Retinol – A form of vitamin A available over the counter. Many cosmeceutical skin care companies will opt for the use of retinol. The conversion to retinoic acid is a 2 step process which inhibits the effectiveness, but still packs enough of a punch although there may be some mild irritation initially which usually subsides over time.

Retinyl Palmitate – A Vitamin A ester which also converts to retinoic acid, path is longer and by the time it has converted has lost some of its ability to make any difference to the DNA of the cell. You need a higher concentration of retinyl palmitate for it to be significantly effective and most skin care brands who use retinyl palmitate as their sole source of vitamin A RARELY PUT ENOUGH in the cream or serum.

Again, not all Vitamin A skincare products are created equal.It’s not enough to add a SPRINKLING of a derivative just so it can be ADDED to the ingredient list and MARKETED as an anti-aging solution!! Unless retinyl palmitate is combined with other derivatives of vitamin A or in a concentrated, pure enough form, then just adding it to the list of ingredients is inadequate if it appears so far down the list as to render it almost useless. You will find many of these type of products at places that sell skincare.
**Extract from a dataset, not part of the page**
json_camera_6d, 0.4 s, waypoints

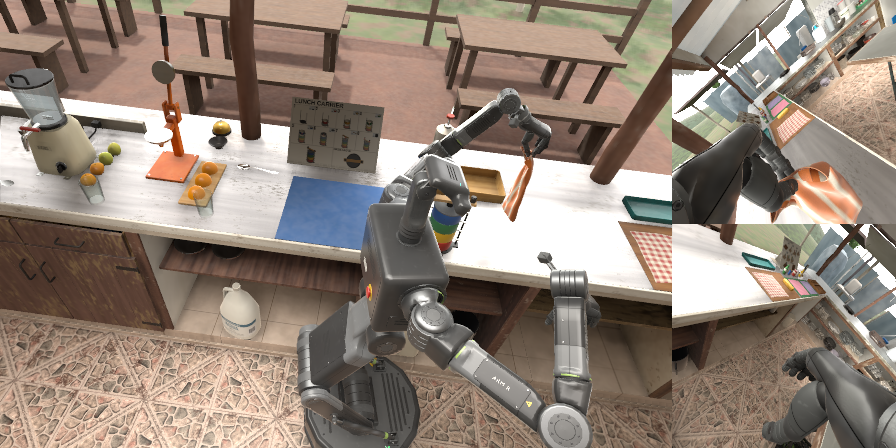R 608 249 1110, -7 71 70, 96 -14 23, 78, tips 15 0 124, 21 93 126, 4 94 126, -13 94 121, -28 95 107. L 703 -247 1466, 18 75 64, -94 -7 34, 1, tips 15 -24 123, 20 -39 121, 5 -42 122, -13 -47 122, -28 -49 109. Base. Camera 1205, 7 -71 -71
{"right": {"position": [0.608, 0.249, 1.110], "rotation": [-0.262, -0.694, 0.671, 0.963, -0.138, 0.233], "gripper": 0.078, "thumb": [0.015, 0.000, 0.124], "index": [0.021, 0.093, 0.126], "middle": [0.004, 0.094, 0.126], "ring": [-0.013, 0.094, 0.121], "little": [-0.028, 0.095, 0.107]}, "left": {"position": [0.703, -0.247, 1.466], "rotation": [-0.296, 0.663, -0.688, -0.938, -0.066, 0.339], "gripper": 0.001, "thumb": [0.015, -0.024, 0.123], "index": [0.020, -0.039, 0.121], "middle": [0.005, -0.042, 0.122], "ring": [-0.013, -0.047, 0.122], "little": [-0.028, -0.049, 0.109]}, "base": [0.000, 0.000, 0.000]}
Retinaldehyde – This is an important and potent form of Vitamin A as it requires minimal conversion and causes very little if any irritation to the skin. In fact, as you can see by the diagram above, it only requires a one-step conversion and is seen by many as the closest to retinoic acid without all the irritating side effects or need for a prescription.
But again, you will need to take note of where it appears in the ingredient list. For retinaldehyde to be effective it needs to be in a concentration of 0.05% to 0.1 %. Unfortunately, retinaldehyde is an expensive ingredient so you’ll probably find most skin care formulations will be on the high-end in price (unless they’ve only included the tiniest amount) in which case it wouldn’t be as effective and could be a waste of money.

There is NO benefit to a cleanser with retinoids. To achieve the full benefit, and because of the protective properties retinoids provide, they need to remain on your skin, not get washed away.

Look for packaging that protects the stability of the ingredients where there is minimal exposure to air and light. Also some medical grade lines with Vitamin A actually have an expiration date to assure that it is fresh, at high potency, hasn’t oxidized, hasn’t used alot of preservatives and is actually working within your skin. Using a degraded or old Vitamin A product won’t do anything for your skin.

Getting advice.
The place to start is with your skin care professional or esthetician who can recommend the best option for you. Yes, you could skip this and head to your local store or Sephora, but, it’s doubtful you’ll find any brand with enough of what you need to do anything more than (at best) provide you with antioxidant protection.

Staying out of the sun.
As with any skin care regimen where the goal is to minimize and fight the signs of aging, once retinoids are included in your routine you really should be considering a well-formulated Sunblock! No point going to all this effort just to ruin it with more sun damage. Right?

So that’s it for now. If vitamin A is not in your skin care routine then I highly recommend commencing soon, no matter what age, in fact when it comes to skin health and the prevention of dysfunctions like lines, wrinkles and pigmentation, and aging skin -the sooner the better.